Collaborative Filtering Algorithm (协同过滤)


Building Recommender System with per-item features

For example, each movie has 2 features: $x_1$ is ‘romance’ and $x_2$ is ‘action’.

Each user will have a ‘rating’ for each movie.

For user j, we can predict rating for movie i as: $ w^{(j)} · x^{(i)} + b^{(j)} $, just like linear regression.

Cost function for this system

$w^{(j)}, b^{(j)}$: params for user j.
$x^{(i)}$: feature vector for item i.
$r(i, j) = 1$: if user j rated item i.
$y^{(i, j)}$: item i‘s rating given by user j.
$m^{(j)}$: num of items rated by user j.
$n_u$: num of users
$n_m$: num of items

For single user j and item i, predict rating: $ w^{(j)} · x^{(i)} + b^{(j)} $.

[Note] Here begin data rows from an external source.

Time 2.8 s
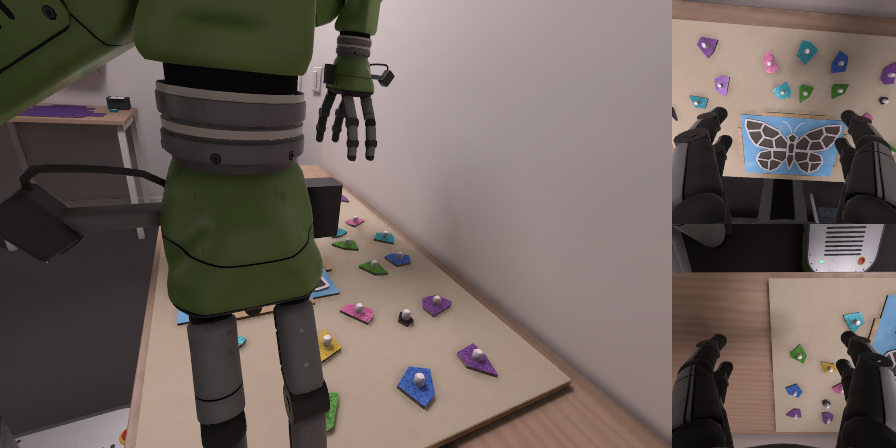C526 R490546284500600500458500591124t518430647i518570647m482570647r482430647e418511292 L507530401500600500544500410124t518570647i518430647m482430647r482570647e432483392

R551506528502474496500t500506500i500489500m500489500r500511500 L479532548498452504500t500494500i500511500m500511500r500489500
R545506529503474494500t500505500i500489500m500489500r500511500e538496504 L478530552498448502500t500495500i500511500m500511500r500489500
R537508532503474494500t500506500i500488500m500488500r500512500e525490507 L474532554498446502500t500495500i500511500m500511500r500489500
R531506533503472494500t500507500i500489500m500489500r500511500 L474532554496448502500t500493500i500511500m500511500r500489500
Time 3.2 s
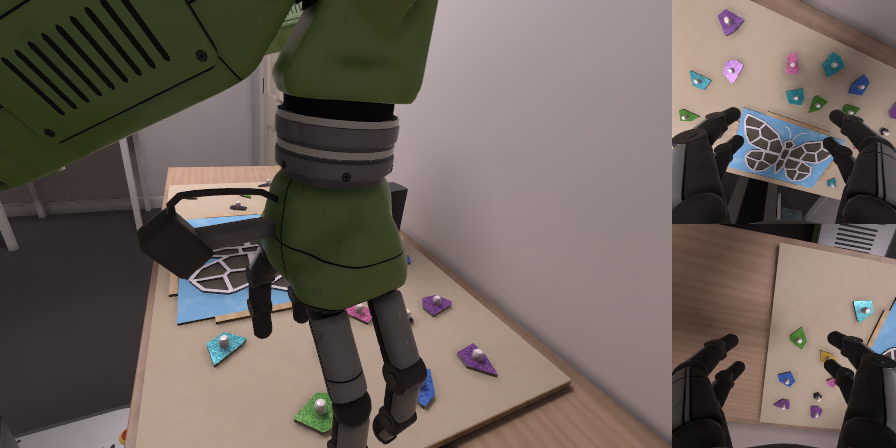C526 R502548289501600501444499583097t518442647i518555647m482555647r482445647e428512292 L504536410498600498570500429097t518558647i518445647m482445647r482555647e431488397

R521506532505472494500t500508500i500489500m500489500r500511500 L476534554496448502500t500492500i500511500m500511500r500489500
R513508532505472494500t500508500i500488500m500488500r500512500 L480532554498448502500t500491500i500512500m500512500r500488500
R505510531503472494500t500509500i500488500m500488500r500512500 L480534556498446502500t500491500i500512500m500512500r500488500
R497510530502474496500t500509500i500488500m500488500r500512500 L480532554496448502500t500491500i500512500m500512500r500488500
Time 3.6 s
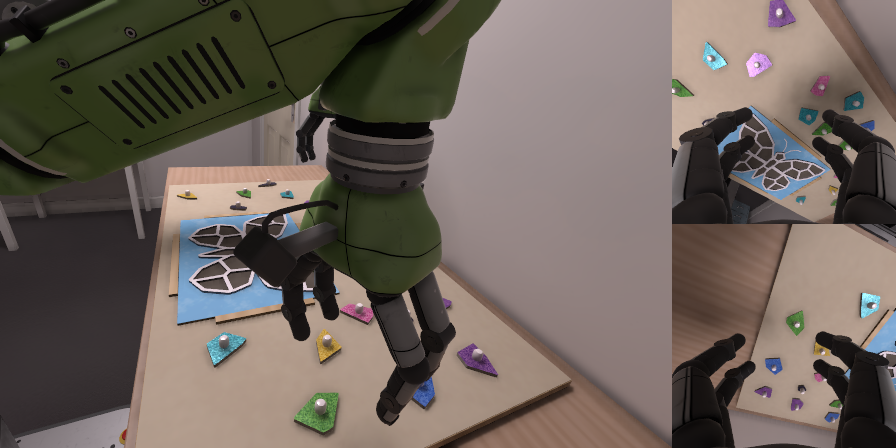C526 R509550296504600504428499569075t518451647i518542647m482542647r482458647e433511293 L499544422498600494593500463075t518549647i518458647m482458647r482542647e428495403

To learn $w^{(j)}, b^{(j)}$ for user j:
$$
J(w^{(j)}, b^{(j)}) = \frac{1}{2} \sum_{i:r(i,j)=1} (w^{(j)} · x^{(i)} + b^{(j)} - y^{(i, j)})^2 + \frac{\lambda}{2} \sum_{k=1}^{n} (w_k^{(j)})^2
$$

Note:

  • Added L2 Norm to prevent overfitting.
  • Set $\frac{1}{2m^{(m)}}$ to be $\frac{1}{2}$ for convenience.

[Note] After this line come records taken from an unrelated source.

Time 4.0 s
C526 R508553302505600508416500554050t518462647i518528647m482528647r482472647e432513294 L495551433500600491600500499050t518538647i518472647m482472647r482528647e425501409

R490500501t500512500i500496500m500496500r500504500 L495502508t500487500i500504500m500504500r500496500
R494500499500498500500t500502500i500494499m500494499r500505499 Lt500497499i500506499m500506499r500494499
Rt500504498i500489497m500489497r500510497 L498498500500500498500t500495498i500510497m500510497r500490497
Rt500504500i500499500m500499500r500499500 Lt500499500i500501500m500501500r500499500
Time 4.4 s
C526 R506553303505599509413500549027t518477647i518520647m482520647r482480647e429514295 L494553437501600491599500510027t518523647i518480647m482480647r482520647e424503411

To learn $(w^{(1)}, b^{(1)}), (w^{(2)}, b^{(2)}),…, (w^{(n_u)}, b^{(n_u)})$ for all users:
$$
J(w^{(1)},..w^{(n_u)}, b^{(1)},..,b^{(n_u)}) = \frac{1}{2} \sum_{j=1}^{n_u} \sum_{i:r(i,j)=1} (w^{(j)} · x^{(i)} + b^{(j)} - y^{(i, j)})^2 + \frac{\lambda}{2} \sum_{j=1}^{n_u} \sum_{k=1}^{n} (w_k^{(j)})^2
$$


Build Recommender System without feature values (with learned user features)

For example, we got parameters $w$ and $b$ of users and their ratings for all items (might miss some ratings).

The model we defined as above: $ w^{(j)} · x^{(i)} + b^{(j)} $, now we know $y_{rating} \approx w^{(j)} · x^{(i)} + b^{(j)}$.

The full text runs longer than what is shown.